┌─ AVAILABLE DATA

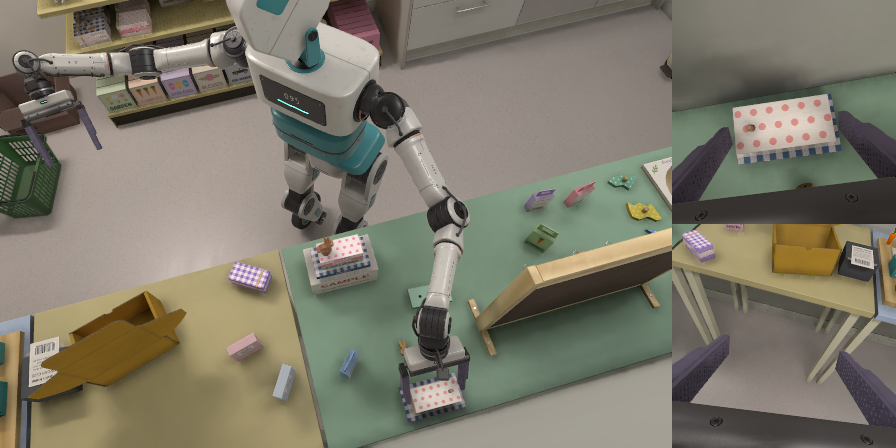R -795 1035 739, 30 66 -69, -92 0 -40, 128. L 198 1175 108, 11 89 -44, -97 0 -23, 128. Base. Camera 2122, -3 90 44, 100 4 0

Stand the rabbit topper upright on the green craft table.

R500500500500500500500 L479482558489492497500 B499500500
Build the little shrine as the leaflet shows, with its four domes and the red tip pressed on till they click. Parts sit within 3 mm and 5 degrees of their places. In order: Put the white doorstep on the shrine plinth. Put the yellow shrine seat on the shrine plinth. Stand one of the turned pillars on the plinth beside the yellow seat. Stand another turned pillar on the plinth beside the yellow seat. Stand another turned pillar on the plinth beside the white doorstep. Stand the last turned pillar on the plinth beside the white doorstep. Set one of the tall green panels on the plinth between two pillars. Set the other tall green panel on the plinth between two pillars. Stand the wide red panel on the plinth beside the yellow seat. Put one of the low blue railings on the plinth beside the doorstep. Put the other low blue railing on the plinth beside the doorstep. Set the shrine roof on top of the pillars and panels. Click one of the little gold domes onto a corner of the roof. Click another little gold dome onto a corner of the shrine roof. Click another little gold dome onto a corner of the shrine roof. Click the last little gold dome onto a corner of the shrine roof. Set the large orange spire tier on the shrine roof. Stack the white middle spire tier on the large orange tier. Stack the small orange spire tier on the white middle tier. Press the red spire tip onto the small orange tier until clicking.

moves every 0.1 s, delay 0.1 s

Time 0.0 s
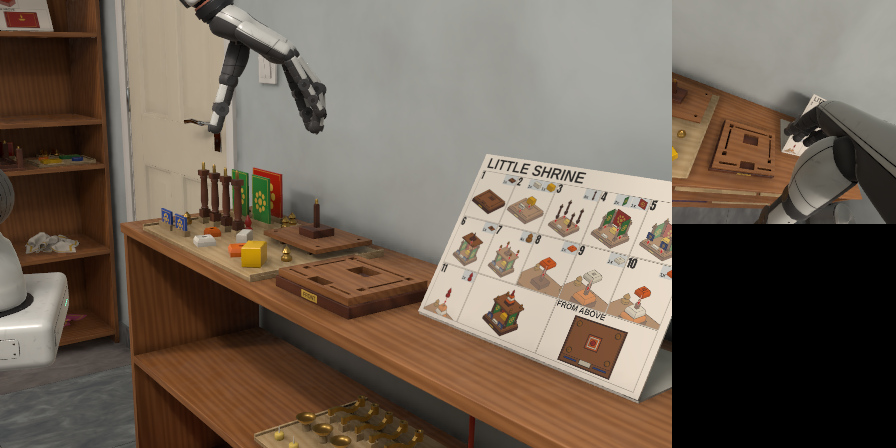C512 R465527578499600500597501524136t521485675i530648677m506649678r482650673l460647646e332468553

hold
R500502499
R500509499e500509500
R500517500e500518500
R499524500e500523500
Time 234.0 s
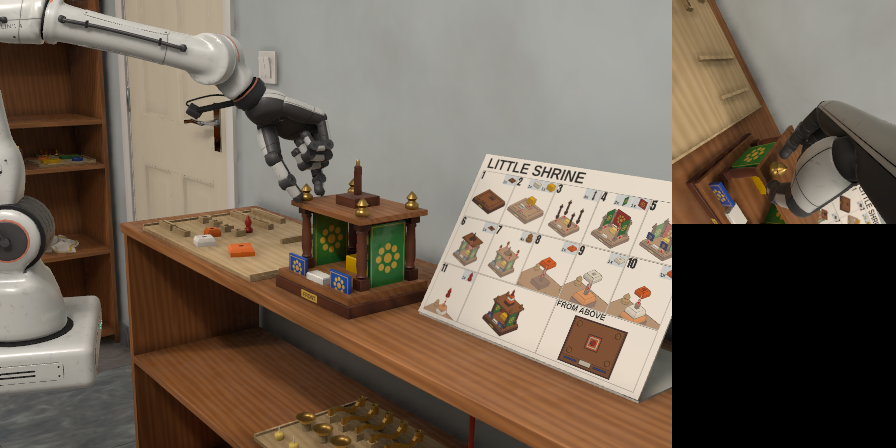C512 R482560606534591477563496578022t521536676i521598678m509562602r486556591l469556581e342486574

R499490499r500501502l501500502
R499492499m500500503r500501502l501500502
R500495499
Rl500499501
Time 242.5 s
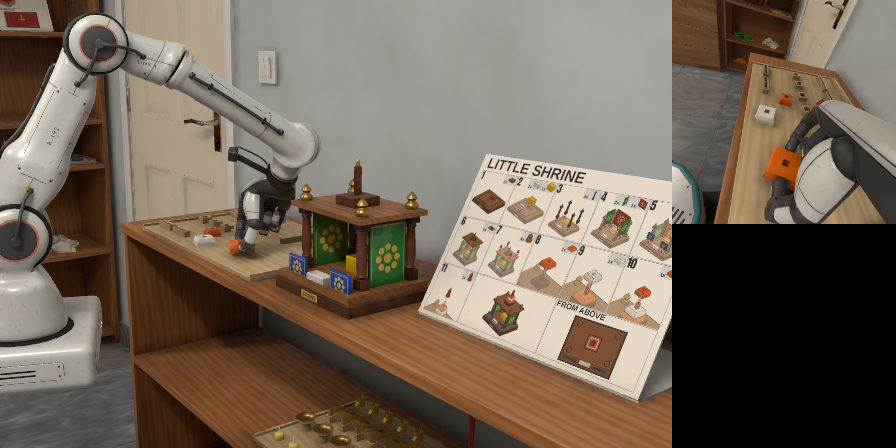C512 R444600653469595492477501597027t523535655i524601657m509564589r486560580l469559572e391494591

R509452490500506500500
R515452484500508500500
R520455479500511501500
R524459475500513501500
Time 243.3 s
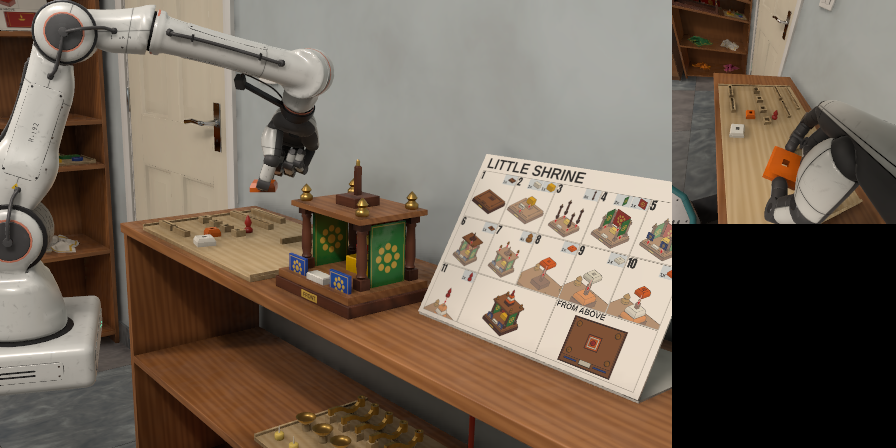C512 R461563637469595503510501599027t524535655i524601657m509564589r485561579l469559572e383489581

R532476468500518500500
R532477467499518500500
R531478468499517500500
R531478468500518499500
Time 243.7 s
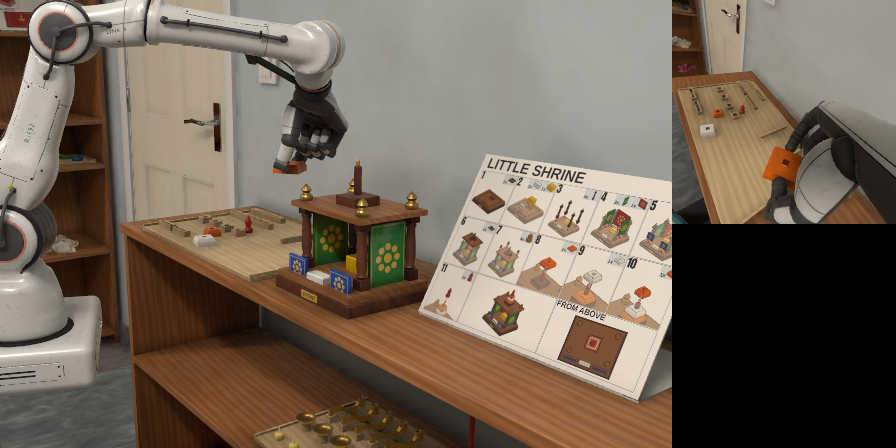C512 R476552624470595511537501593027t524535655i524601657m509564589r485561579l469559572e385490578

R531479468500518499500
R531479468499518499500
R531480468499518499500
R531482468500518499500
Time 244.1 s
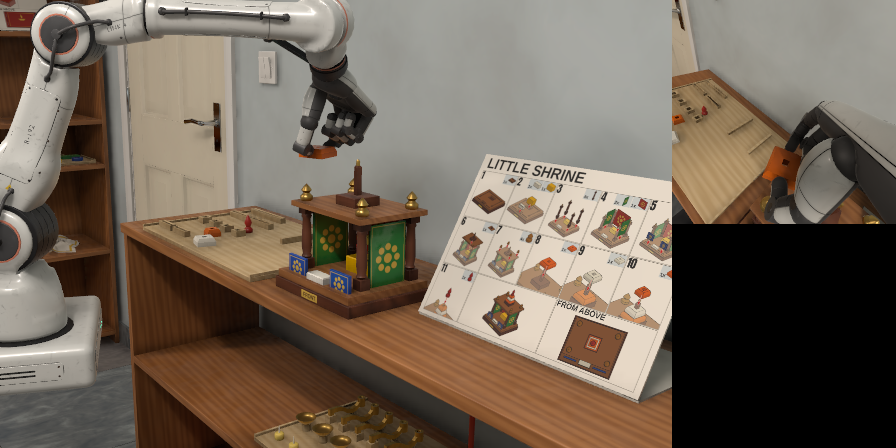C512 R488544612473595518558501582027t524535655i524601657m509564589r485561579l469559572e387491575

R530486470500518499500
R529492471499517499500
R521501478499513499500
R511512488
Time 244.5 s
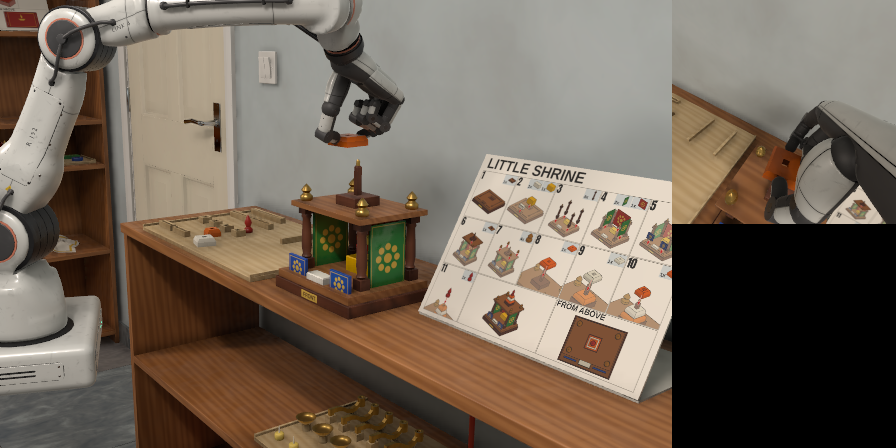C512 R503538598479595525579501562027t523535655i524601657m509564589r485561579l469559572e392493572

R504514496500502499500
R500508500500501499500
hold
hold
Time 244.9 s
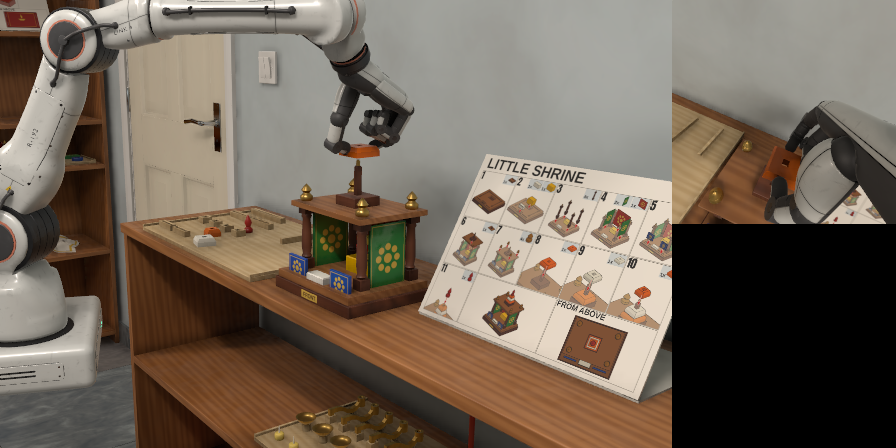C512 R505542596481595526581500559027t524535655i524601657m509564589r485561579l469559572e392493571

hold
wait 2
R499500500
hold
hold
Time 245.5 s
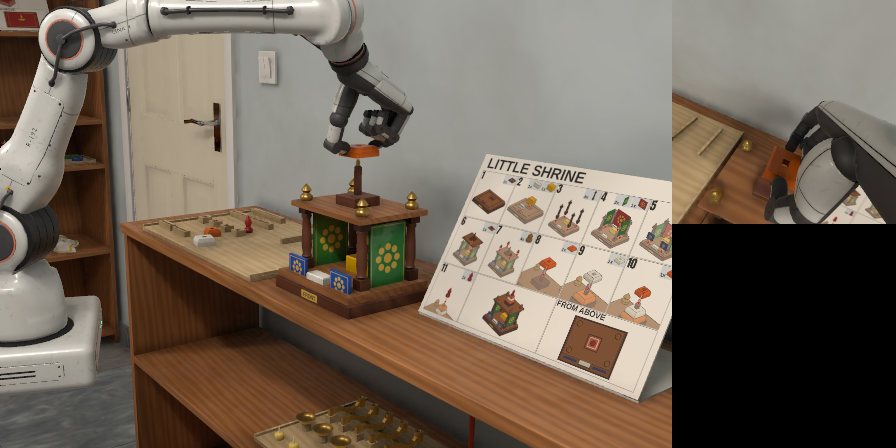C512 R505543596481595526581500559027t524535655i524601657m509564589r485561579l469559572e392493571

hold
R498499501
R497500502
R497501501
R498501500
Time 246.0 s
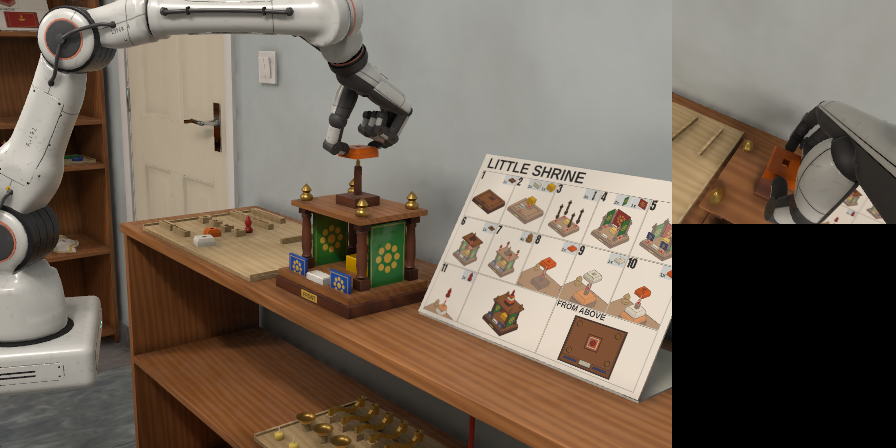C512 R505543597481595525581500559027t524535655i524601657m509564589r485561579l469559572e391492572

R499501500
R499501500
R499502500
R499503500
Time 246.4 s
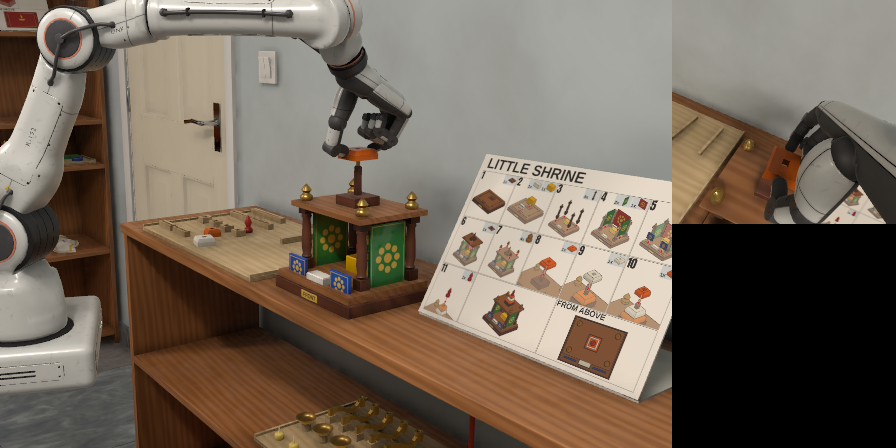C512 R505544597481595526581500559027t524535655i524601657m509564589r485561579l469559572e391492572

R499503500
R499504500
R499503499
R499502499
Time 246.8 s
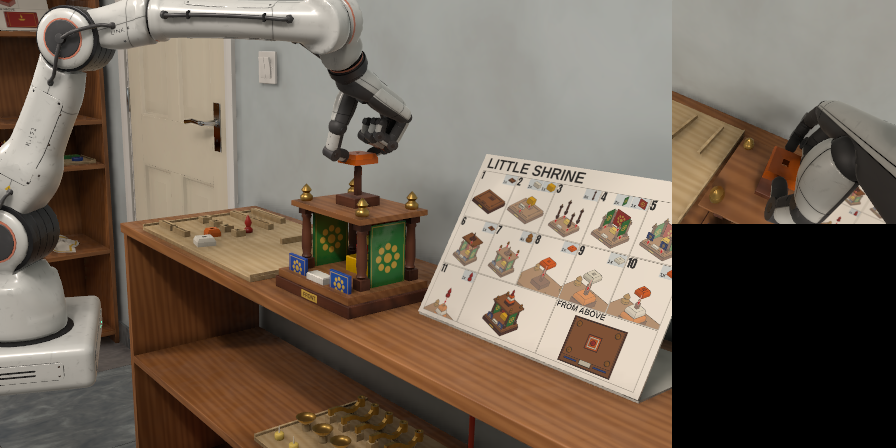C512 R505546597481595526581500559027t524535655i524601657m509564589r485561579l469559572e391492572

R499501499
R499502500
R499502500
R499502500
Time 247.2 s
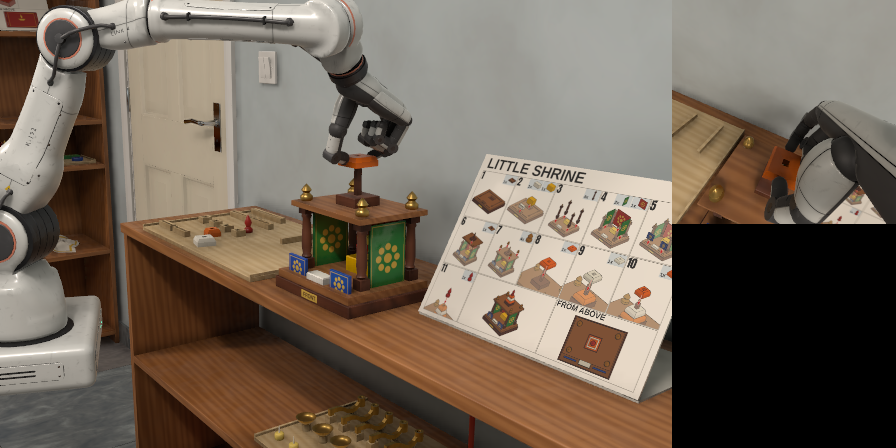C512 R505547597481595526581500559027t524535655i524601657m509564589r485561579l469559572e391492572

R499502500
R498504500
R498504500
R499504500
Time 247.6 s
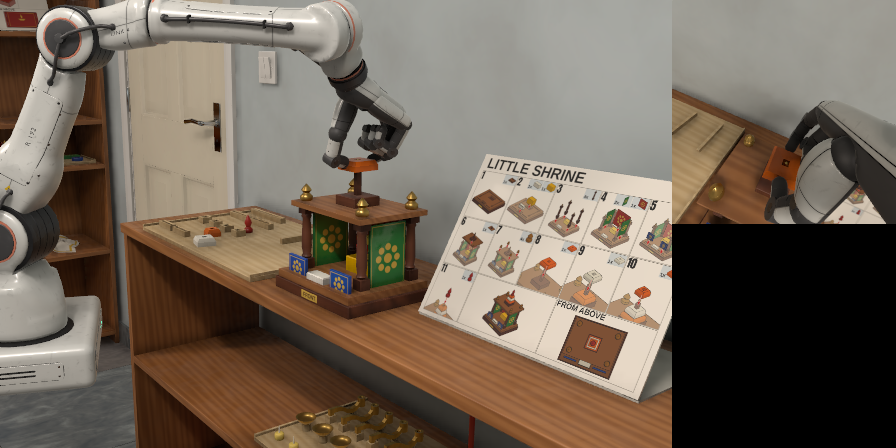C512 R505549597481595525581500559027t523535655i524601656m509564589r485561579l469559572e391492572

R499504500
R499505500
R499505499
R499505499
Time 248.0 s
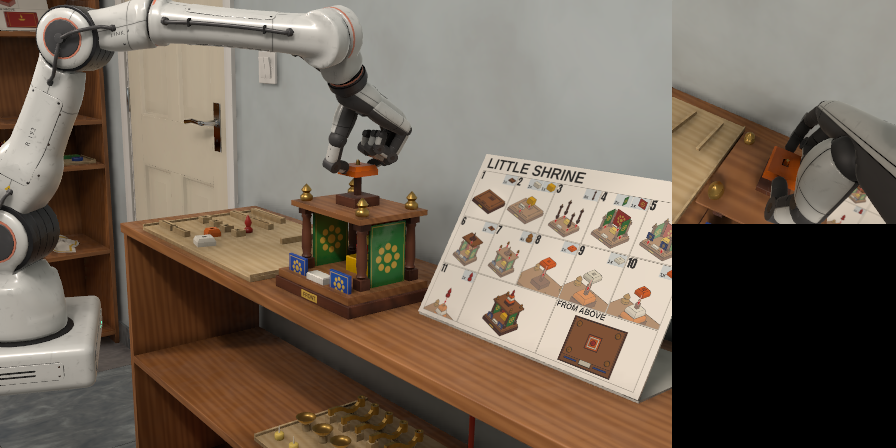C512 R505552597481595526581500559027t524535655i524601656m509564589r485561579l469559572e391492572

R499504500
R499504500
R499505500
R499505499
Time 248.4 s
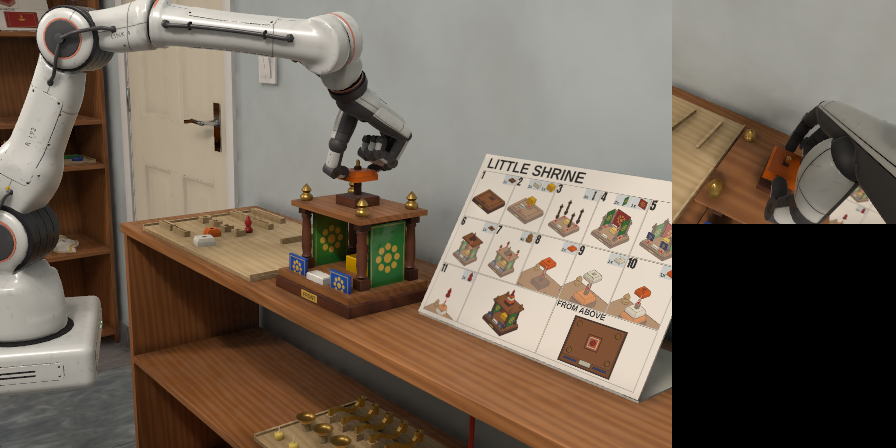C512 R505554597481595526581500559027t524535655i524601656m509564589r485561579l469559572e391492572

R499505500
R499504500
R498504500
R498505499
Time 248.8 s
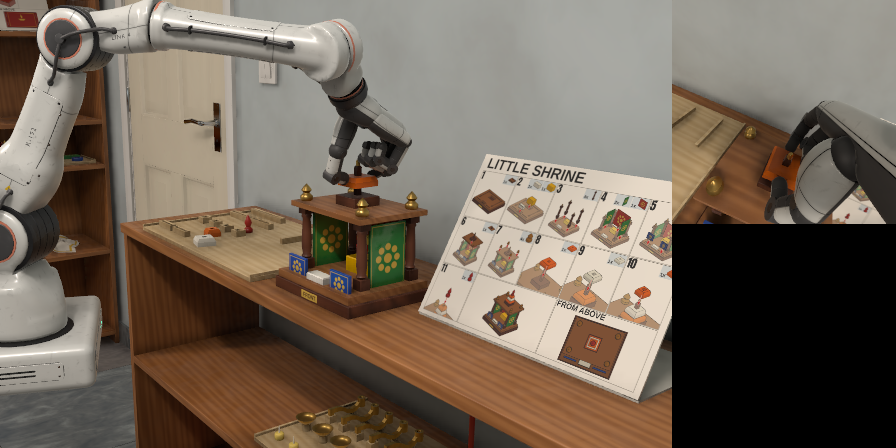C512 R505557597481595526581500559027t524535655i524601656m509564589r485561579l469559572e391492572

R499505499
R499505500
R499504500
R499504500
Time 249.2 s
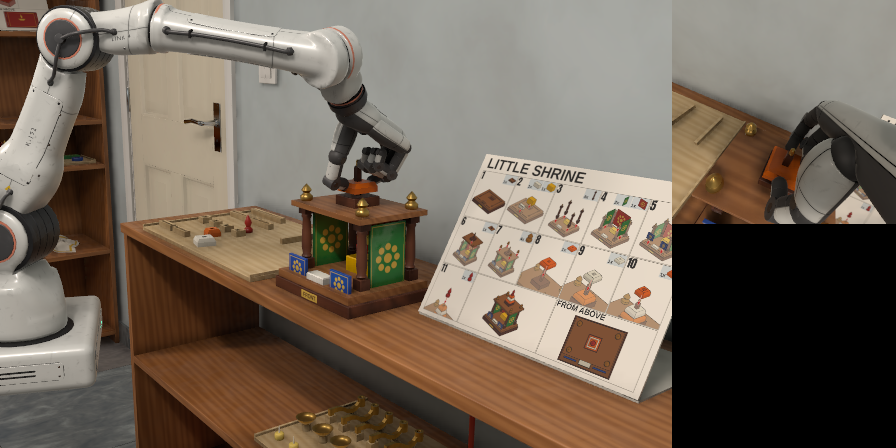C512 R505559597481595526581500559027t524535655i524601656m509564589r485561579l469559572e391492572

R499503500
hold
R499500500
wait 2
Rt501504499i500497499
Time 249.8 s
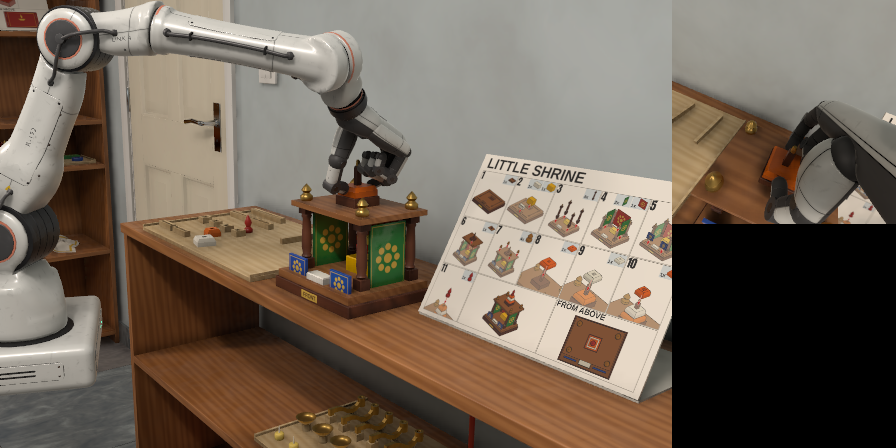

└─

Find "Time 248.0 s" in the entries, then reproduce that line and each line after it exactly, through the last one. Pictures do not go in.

Time 248.0 s
C512 R505552597481595526581500559027t524535655i524601656m509564589r485561579l469559572e391492572

R499504500
R499504500
R499505500
R499505499
Time 248.4 s
C512 R505554597481595526581500559027t524535655i524601656m509564589r485561579l469559572e391492572

R499505500
R499504500
R498504500
R498505499
Time 248.8 s
C512 R505557597481595526581500559027t524535655i524601656m509564589r485561579l469559572e391492572

R499505499
R499505500
R499504500
R499504500
Time 249.2 s
C512 R505559597481595526581500559027t524535655i524601656m509564589r485561579l469559572e391492572

R499503500
hold
R499500500
wait 2
Rt501504499i500497499
Time 249.8 s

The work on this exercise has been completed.